Les Orthodoxes d’ici et d’ailleurs considèrent qu’ils ont le devoir de transmettre leur foi à
leurs enfants ; leur rôle est de témoigner avec les autres confessions chrétiennes le Royaume,
dans un monde de plus en plus matérialiste, sans vrai horizon spirituel et qui s’éloigne
souvent de l’Évangile. Ils pensent contribuer ainsi à restaurer l’unité des Chrétiens, unité pour
laquelle les Orthodoxes, et surtout leurs moines, n’ont pas cessé de prier depuis des siècles à
chaque service religieux.

L’Église orthodoxe, tout en préservant la stabilité de son ecclésiologie traditionnelle et le


respect des dogmes fondateurs du christianisme - et justement pour appliquer leur
enseignement - est également présente dans le monde moderne. Depuis qu’elle est redevenue
libre après la chute du communisme en Europe, elle s’implique de plus en plus dans les
œuvres sociales, notamment vis-à-vis des plus démunis (à l’Est comme à l’Ouest), et
intervient avec force auprès de plus hautes instances nationales et internationales dans les
débats majeurs concernant la paix, l’écologie et la bioéthique, par des prises de position
appréciées, respectées et souvent appliquées.

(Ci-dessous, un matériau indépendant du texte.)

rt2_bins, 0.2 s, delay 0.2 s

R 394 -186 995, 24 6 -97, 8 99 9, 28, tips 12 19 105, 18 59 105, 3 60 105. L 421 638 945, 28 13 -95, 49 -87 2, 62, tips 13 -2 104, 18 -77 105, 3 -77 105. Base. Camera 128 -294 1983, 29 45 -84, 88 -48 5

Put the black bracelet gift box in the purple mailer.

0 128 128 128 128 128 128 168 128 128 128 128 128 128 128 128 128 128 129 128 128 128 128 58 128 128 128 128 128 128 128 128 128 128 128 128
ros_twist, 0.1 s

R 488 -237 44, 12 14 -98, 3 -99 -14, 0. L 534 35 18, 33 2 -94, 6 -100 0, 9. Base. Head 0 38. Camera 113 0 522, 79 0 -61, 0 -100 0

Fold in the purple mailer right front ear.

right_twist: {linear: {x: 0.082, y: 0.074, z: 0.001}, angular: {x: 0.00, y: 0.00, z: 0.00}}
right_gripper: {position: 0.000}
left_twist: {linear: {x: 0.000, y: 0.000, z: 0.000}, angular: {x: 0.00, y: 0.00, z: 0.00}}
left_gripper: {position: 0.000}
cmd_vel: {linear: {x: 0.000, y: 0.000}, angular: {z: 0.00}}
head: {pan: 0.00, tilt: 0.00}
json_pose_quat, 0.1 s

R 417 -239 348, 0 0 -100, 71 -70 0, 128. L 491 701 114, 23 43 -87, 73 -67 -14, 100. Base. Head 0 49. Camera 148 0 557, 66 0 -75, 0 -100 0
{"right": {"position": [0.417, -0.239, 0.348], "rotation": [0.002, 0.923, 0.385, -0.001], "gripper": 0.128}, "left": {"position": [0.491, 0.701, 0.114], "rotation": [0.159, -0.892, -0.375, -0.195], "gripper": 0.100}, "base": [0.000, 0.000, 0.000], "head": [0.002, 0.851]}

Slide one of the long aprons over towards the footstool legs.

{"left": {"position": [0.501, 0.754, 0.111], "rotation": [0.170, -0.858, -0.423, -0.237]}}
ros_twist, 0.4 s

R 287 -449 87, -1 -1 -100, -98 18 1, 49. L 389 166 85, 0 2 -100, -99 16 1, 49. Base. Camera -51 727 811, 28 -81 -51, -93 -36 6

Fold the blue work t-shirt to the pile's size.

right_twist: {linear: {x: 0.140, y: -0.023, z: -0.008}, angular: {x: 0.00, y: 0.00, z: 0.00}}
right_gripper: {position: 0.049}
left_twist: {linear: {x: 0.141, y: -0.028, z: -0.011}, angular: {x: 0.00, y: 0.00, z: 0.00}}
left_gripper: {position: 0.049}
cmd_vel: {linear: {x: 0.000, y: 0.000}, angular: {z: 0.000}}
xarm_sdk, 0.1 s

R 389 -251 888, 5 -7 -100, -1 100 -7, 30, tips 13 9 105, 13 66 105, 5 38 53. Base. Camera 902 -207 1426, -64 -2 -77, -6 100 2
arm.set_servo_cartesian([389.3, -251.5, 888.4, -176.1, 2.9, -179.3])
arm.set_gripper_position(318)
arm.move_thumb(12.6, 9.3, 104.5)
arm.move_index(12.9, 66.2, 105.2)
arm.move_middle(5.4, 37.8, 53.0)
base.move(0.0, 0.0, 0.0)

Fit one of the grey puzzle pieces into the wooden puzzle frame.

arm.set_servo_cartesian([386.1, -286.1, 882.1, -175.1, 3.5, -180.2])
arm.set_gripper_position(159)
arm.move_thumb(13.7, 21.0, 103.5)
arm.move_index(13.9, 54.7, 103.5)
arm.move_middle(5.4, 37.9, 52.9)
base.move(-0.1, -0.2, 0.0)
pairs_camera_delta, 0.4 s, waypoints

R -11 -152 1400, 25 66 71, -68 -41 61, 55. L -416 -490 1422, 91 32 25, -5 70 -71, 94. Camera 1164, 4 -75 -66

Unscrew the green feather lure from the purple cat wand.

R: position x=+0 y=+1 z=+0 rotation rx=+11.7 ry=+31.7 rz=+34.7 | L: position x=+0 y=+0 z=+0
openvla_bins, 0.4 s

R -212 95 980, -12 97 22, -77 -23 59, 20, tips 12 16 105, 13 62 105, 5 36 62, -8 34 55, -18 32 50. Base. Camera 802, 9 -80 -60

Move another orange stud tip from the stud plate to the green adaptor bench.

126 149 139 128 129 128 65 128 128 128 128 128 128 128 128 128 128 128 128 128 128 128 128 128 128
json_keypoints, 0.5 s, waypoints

L’Église orthodoxe ne se confond avec aucun système philosophique, politique ou


économique. Elle annonce le Royaume de Dieu. Les fidèles sont loyaux envers l’État, mais
leur soumission n’est pas servile. Ils dénoncent tout ce qui nuit à la personne et n’ont d’autre
programme à annoncer que l’Évangile lui-même.